THE FOURTH international puppet festival, organised by the Bratislava Puppet Theatre (Bratislavské bábkové divadlo, BBD) between June 16 and 19 was dedicated to the work of the Grimm brothers.

Organiser Ján Brtiš told the TASR newswire that the festival commemorated the 225th birthday of Wilhelm Grimm. Wilhelm and his brother Jacob are widely recognised as the most renowned collectors of folk tales in history.

The festival brought together puppeteers from all across Europe. From among 28 applications from 21 countries, the organisers invited 11 ensembles from the Czech Republic, Hungary, Slovenia, Russia, Bosnia and Herzegovina, Italy, Germany and Slovakia.

“The artistic interpretations varied, from classic Russian, through improvisational styles to the Italian performance, modified into contemporary story,” said Dušan Štauder, the artistic director of BBD. The performances were held in the BBD theatre as well as in the garden of the Prešporok Mansion and the Academy of Performing Arts.

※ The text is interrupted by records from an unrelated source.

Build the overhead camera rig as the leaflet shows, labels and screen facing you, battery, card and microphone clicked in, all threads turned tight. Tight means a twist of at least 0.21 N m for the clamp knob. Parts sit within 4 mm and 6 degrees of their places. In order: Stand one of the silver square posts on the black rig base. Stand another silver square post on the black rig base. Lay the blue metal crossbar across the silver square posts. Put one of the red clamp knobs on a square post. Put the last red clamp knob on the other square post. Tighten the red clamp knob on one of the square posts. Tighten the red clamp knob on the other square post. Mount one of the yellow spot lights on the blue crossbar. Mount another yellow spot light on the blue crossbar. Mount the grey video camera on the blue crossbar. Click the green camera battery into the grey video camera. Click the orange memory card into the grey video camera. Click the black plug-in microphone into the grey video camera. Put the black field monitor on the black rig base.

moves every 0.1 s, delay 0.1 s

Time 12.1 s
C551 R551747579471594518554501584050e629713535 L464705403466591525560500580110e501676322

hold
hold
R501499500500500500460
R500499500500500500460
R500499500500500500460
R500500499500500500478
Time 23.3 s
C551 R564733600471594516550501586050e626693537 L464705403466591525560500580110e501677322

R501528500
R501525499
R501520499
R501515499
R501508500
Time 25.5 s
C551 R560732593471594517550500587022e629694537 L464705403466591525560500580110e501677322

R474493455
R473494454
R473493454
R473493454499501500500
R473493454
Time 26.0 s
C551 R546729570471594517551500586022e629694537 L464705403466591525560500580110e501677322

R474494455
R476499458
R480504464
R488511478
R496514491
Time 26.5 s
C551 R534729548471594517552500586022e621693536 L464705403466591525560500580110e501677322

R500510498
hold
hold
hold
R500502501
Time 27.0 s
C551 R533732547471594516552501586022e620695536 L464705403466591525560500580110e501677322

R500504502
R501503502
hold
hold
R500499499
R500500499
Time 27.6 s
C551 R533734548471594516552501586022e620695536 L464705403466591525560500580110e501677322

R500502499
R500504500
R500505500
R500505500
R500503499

BBD spokesperson Lujza Kittlerová told The Slovak Spectator that the biggest successes which drew the largest audiences were the marionette theatre of Dresden with its version of “The Brave Little Tailor”, a Slovenian ensemble performing “Sleeping Beauty”, the Czech theatre called Buchty a loutky presenting “The Golden Goose” and the Ivanovsk Regional Theatre from Russia offering “The Grimm’s Tales”. An Italian modernisation, called Bianca e Neve (White and Snow) was aimed more at adults than small children as this version of Snow White was rather ephemeral, a secret dream more about inaccessible beauty and jealousy than a person.

An interesting – and slightly confusing – feature was the two-sided auditorium with viewers sitting facing each other on both sides of the puppet stage. The festival attracted both children and adults and students from Hungarian, German and Russian language schools were invited to the performances.